How Internet Companies Made Us Addicted to our Smartphones

Smartphones and social networking companies have deliberately designed their platforms to be as addictive as possible. Netflix CEO Reed Hastings admits the aim of his company:

At Netflix, we invest in our customer’s time. And that means our competitors include Facebook, Youtube, sleep, etc…”

Something scary is happening: our time is their money.

The more time we spend on social media, the more data we generate and produce for companies to collect, process and analyse so that they can tailor their adverts toward our preferences and make all sorts of predictions about us.

Even if you are a ‘ghost’ user and you’re not really that active on social media — as long as you are investing your time in it, you are producing data by just clicking on things. Clicking on a user’s profile, scrolling through their feed, following a certain account, etc.

And, according to my own research on a very basic Instagram poll, over 100 of my followers voted whether or not they check their phones as soon as they wake up. 91% indicated they do while only 9% stated that they don’t.

So how did this happen?

Here are 4 things that were designed to make us so addicted to our phones:

  1. Affordances are so easy… sometimes too easy.

How many times do you struggle to turn Netflix off before the next episode continues? How many times do you feel too lazy to comment on your friend’s picture on Facebook, so you end up ‘loving’ it? Social media companies purposely built their affordances to make it very easy to generate data so that they could use it to their benefit.

2. When they are easy, they can be random too.

A study has been made on how the gambling industry was designed to be so addictive in the same way that the Internet was designed. When a player at the casino wants to hit the jackpot, all he needs to do is pull that lever and the most random outcomes are shown. So when the player keeps pulling with an inch of hope of winning the jackpot, he can spend hours on that same game because of how effortless yet random it can get.

This is said to be the same method that is used when we refresh our feeds, emails and notifications.


Each time you pull down your phone screen to refresh, you have hope that something new comes up, even when it doesn’t.

3. They use flashy colours.

Facebook’s notifications used to come in blue to be in sync with its theme. However, it changed them to appear in red so that it captures our attention, excites us and mostly gives us the urge to get rid of them. The same method is now being used by Instagram and LinkedIn.


4. They feed our insecurities.

Encouraged to add an Instagram filter just before thinking of a catchy caption can make you want to apply a filter every time you post a picture; we just don’t like the natural versions of ourselves anymore. In the same way, Snapchat’s face filters actually alter our faces by making our noses thinner, skin much brighter and eyes much larger; we start to hate taking filter-less selfies of our faces.

Affordances such as likes, comments, number of followers and the way Twitter or Facebook encourage their users to ‘say what’s on their mind’ gives us affirmation that someone actually cares or thinks we’re cool enough. When everything on our profile is about us, it makes us feel important, or just self-absorbed narcissists.

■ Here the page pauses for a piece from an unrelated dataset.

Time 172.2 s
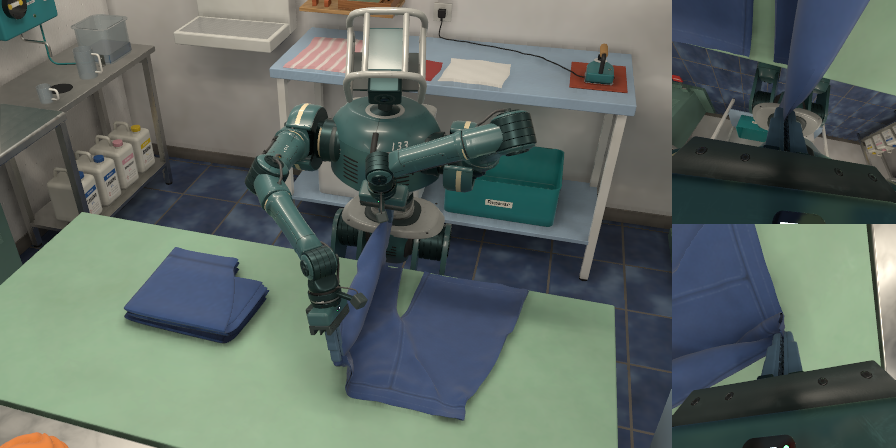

Feeling depressed yet? Here are four tips that you can try out so that you can gain some more self-control over your smartphone:

  1. Stay logged out! Don’t let the trick of keeping you logged on be able to easily check your social media apps. Also, try to use really long or annoying passwords that can keep you from making an effort to logging in every time.
  2. Turn off notifications. These include loud but short pings, vibrations and even notification banners from apps that are not urgent.
  3. Delete unnecessary apps. Nobody needs 7 social media applications on their phone. Keep the important or your favourite ones, just keep it limited.
  4. Post for the right reasons and not for the likes and comments. Don’t confuse your intentions with why you want to post a photo: is it because you think it’s nice or because you want to affirm that everybody else thinks it’s nice?

We have to take caution with how our social media is leading our lives and can affect our health. As convenient as smartphones and the Internet can be, we must not overlook the other motives that are put in to exploit their users (and that includes us).